I am using TCGAbiolinks and trying to download all RNA-seq data from a specific tumor as an example (TCGA-THYM). I am able to make the queries and download the data correctly. However, I wanted to check if I downloaded all the files (just in case). Following this link you can see there are 11 Solid Tissue Normal TCGA-THYM samples. I searched file by file, and all 11 files contain RNA-seq data (FPKM-UQ.txt files). Nevertheless, TCGAbiolinks only downloads 2 files. I tried all the combinations of parameters and even downloading everything but it's always the same case. I am unable to download the 9 left samples. Anyone knows the problem? Here's the simple code I used:
query <- GDCquery(project = "TCGA-THYM", data.category = "Transcriptome Profiling", data.type = "Gene Expression Quantification", workflow.type = "HTSeq - FPKM-UQ", sample.type = "Solid Tissue Normal")GDCdownload(query, method = "api", files.per.chunk = 10) GDCdownload(query, method = "api", files.per.chunk = 10)

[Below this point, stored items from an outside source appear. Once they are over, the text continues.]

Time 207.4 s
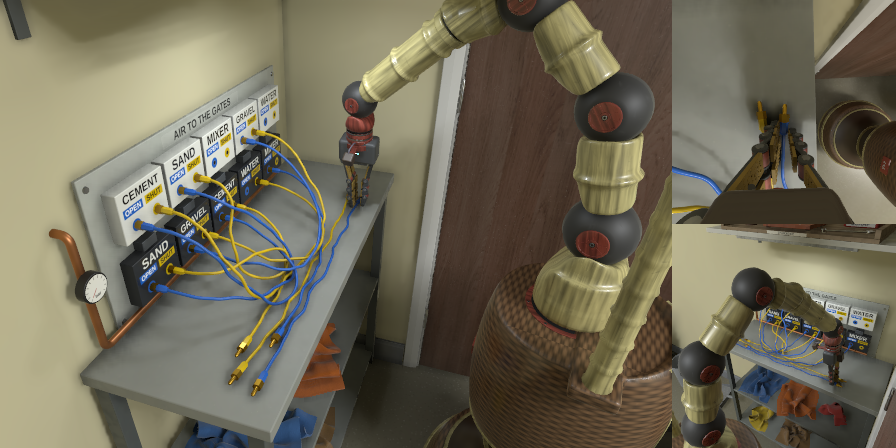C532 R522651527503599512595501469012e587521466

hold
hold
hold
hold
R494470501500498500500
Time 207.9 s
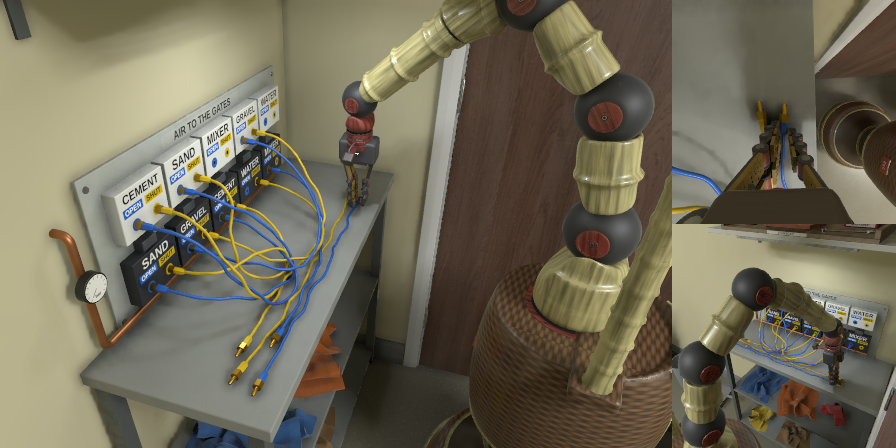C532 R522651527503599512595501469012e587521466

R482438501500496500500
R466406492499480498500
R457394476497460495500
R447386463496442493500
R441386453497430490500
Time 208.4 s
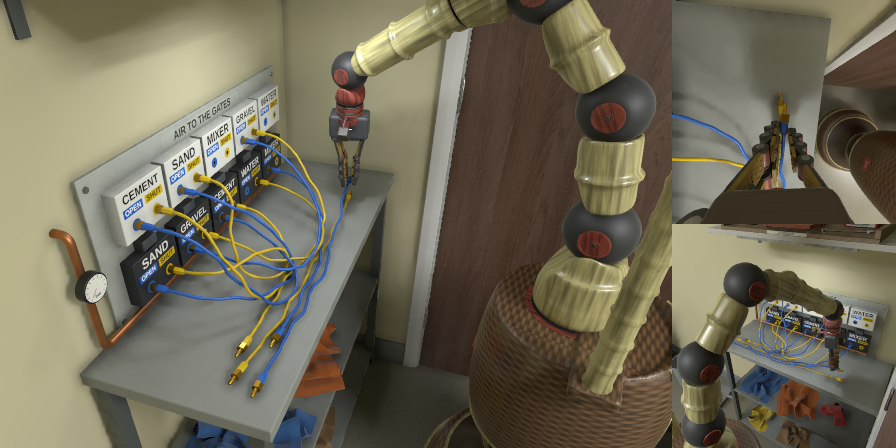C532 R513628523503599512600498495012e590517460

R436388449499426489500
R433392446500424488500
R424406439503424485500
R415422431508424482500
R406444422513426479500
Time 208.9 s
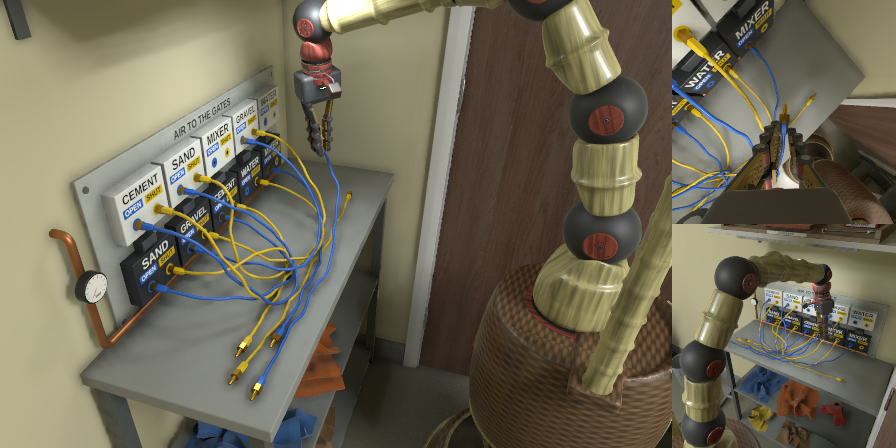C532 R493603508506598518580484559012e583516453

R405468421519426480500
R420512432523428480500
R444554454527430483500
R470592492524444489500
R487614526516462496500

I would encourage you to post an issue on their GitHub repository. The developers do not log in here too often. Keep in mind that FPKM-UQ data is not suitable for many analyses.
Hi Kevin, thanks for the answer, I finally solved it. It is true that the 11 files contain RNA-seq FPKM-UQ files but although I used a "Solid normal tissue" filter, those files were from primary tumors. Weird. But at least the downloads are correct. About the last comment... Which type of analyses this type of data isn't suitable?